Policy is currently hardcoded:

  • Software can only be installed from pre-configured repositories. No new repositories may be added.
  • Except for installing software from pre-configured repositories, nothing may be downloaded from the internet.

In the future, administrators will be able to customize the policy to their particular needs.

The security of Guarded Command Execution depends on configuring an appropriate gatekeeper model.

Some models that we have tested include:

Model Model Type Score
Claude Opus 4.6 Frontier model ??
gpt-oss:120b Datacenter ??
gpt-oss:20b Workstation ??

The scores come from the evaluation suite provided with the linux-mcp-server source code. If you use a different model, running the evaluation suite is recommended.

The scores give an approximate sense of the capability of the model acting as a gatekeeper - actual performance in real-world situations may vary. Smaller models than those listed above are not recommended.

Human In The Loop

To provide a better experience for the human approving the call:

  • The model provides a human readable description, and the gatekeeper model checks that it matches the script.
  • The user is only prompted to approve more dangerous commands (typically calls that modify the target system), but other commands can run non-interactively.
  • When possible a custom approval UI is embedded into the chat client using an mcp-app.

When mcp-apps are available, the server exposes run_script_interactive, which uses a custom approval UI embedded in the chat client. When mcp-apps are not available, the server exposes run_script_with_confirmation instead, which relies on the chat client's built-in confirmation mechanism.

Configuring Guarded Command Execution

Enable Guarded Command Execution

Set LINUX_MCP_TOOLSET to both or run_script.
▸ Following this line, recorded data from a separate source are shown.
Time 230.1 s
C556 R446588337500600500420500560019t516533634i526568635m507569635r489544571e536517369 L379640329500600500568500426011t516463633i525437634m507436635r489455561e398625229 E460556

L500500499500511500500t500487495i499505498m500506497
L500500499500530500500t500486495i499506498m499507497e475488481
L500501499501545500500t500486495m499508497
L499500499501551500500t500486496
Three values are supported for LINUX_MCP_TOOLSET:

  • fixed: only read-only tools with fixed functionality
  • run_script: only the Guarded Command Execution tools.
  • both: all the tools

Note: Running in both mode may not produce better results than run_script alone — everything can be done with the run_script tools, and the greater number of tools may confuse the AI agent. Try it both ways.

Example:

LINUX_MCP_TOOLSET=run_script

Configure a Gatekeeper Model

Set LINUX_MCP_GATEKEEPER_MODEL to the name of the model you want to use. Additional environment variables may be needed to configure credentials. See the LiteLLM documentation for details on how to configure your provider.

Example:

LINUX_MCP_GATEKEEPER_MODEL=openai/chatgpt-5.2
OPENAI_API_KEY=<....>

Configure your client's tool policy

The following three tools should be configured to be allowed without user confirmation:

  • validate_script
  • run_script
  • run_script_interactive (used when mcp-apps are available)

The following tool should be configured to ask the user each time:

  • run_script_with_confirmation (used when mcp-apps are unavailable)

Warning

Setting run_script_with_confirmation to Always Allow is dangerous and not recommended.

Details of how to do this are client specific — it might be done through a config file, or interactively when each tool is first called.

Optional: configure a strict approval policy

LINUX_MCP_ALWAYS_CONFIRM_SCRIPTS=True can be set to force all scripts to be run via run_script_with_confirmation, including read-only scripts. This is not recommended — it's better to let the user focus on higher risk approvals and avoid "approval fatigue."